Теперь, в комфорте Дуэ он организовал свою жатву: семь сонетов, которые могли бы присоединиться к другим стихам, что он оставил у Демени за две недели до этого. Помимо богемных стихов, там было описание цветной картинки победоносного Наполеона III, которую Рембо видел в окне в Шарлеруа, – старой имперской пропаганды, к которой он добавил карикатурный персонаж – Боквиллон, подставляющий зад императору (подтекст: Наполеон III затрахал всю французскую армию). Там был также сонет о старом шкафе, который можно принять за родственника бодлеровского шкафа из Les Fleurs du Mal («Цветов зла»). И наконец, слегка шокирующая миниатюра о юном солдате «Уснувший в ложбине»:
В провалах зелени поет река чуть слышно,
И весь в лохмотья серебристые одет
Тростник… Из-за горы, сверкая, солнце вышло,
И над ложбиною дождем струится свет.
Там юноша-солдат, с открытым ртом, без каски,
В траву зарывшись непокрытой головой,
Спит. Растянулся он на этой полной ласки
Земле, средь зелени, под тихой синевой.
Цветами окружен, он крепко спит; и, словно
Дитя больное, улыбается безмолвно.
Природа, обогрей его и огради!
Не дрогнут ноздри у него от аромата,
Грудь не колышится, лежит он, сном объятый,
Под солнцем… Две дыры алеют на груди.
Изамбар проницательно говорит об этих сонетах (игнорируя дискредитированного Наполеона), что «в них наглость бывает очаровательной». Он заметил, что после каждой ссоры с матерью писанина Рембо становился все более грязно-порнографической. Каждое «merde!» – словно пощечина. Богемные сонеты октября 1870 года были написаны счастливым, праздничным Рембо, который вырвался из-под влияния «Уст Тьмы», приехал в Дуэ на прямом поезде, разодетый в пух и прах и планирующий блестящую карьеру: «Он переписывает свои стихи… […] При малейшей ошибке он начинал снова и требовал широкие листы школьной бумаги. Когда он исписывал всю пачку, он приходил и говорил: «У меня закончилась бумага». Он делал это по нескольку раз в день. […] «Пишите на обороте», – предложила одна из теток. В шоке, он резко парировал: «Для печати нельзя писать на обеих сторонах»
[132].
Вне письменного стола Рембо, кажется, пребывал в неуравновешенном, не терпящем никаких возражений состоянии. Он позволил Изамбару называть его «жалким», и в его спальне произошла слезливая сцена с держаниями за руки, когда Изамбар обвинял его в бессердечности: мать, каким бы чудовищем она ни была, она все равно мать… Рембо запомнил выражение Изамбара «бессердечность» так, как если бы это был полезный совет. Это слово его удивило. Тема его отношений с матерью нашла отражение в последних стихотворениях Рембо, это доказывает, что, ненавидя мать, он был полон сыновнего чувства. «Природа, – просил он, – обогрей… и огради!» юношу-солдата, который «словно / Дитя больное, улыбается безмолвно»; рассказывающий сказки шкаф «на добрых стариков стал походить давно», ветчину и пиво подавала «с грудью пышною служанка в цвете лет»; а в рифмах «Богемы» просматривается аллюзия с галькой – камешками, которые бросает французский Мальчик-с-пальчик, чтобы потом найти дорогу домой.
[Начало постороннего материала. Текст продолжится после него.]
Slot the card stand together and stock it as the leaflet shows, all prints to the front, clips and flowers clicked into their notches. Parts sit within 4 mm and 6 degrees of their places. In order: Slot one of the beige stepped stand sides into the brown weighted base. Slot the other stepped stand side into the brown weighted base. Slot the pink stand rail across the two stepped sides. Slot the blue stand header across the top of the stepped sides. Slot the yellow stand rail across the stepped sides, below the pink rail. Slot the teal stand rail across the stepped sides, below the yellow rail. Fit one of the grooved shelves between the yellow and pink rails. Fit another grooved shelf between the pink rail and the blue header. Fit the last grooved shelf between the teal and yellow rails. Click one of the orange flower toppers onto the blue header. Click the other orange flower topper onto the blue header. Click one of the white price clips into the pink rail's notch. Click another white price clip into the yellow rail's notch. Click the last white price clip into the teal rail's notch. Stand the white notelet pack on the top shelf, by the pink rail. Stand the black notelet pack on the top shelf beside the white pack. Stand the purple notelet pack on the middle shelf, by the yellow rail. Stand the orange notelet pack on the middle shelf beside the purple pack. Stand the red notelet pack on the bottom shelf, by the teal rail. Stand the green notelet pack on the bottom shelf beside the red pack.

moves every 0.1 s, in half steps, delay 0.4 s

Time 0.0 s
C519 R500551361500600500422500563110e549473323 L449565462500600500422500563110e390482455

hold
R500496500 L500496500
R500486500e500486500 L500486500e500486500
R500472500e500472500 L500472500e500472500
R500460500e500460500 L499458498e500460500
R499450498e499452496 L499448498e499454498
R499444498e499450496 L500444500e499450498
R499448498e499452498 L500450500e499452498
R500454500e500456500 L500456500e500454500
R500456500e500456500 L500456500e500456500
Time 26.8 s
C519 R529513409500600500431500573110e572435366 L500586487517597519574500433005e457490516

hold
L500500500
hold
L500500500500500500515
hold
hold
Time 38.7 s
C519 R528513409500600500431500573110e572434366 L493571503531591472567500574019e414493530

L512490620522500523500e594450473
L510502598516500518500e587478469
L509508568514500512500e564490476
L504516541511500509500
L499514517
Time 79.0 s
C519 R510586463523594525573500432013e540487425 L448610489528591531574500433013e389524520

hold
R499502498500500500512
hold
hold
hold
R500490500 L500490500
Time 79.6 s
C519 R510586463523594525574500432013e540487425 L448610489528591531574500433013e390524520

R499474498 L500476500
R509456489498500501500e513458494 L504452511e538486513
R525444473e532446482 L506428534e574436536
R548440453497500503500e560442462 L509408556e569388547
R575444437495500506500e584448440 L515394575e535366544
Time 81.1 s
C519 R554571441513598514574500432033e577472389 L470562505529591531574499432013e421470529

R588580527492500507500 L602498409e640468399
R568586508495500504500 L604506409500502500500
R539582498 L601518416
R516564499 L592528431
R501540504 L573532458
Вскоре пришло неизбежное письмо. На этот раз мадам Рембо потребовала, чтобы Артюр был водворен домой за счет налогоплательщиков. Изамбар отправился устраивать это дело в местный полицейский участок. Комендант, пораженный резким письмом мадам Рембо («настоящая maman-gâteau
[133], как он назвал ее), выразил сочувствие и обещал, что с мальчиком будут обращаться ласково. Рембо пообещал вести себя «хорошо». «И, – говорит Изамбар, – он сохранил самообладание. Возможно, воспитание эмоций было частью его образовательной программы».
Изамбар был одним из первых, кто заметил, что бунт Рембо был формой интеллектуальной дисциплины и даже, косвенно, отображением системы образования Франции. Рембо страстно принял ее принципы: ее убеждение в том, что ум может быть сформирован актом воли, ее уверенность в силе метода. Скоро он найдет подтверждение своим подозрениям, читая философов-материалистов, таких как Гельвеций, в соответствии с которыми гениальность можно обрести с помощью логических шагов
[134]. Изамбар также был прав, когда подозревал, что «образовательная программа» Рембо включает до некоторой степени саморазрушение – самый быстрый способ обрести контроль над своей судьбой.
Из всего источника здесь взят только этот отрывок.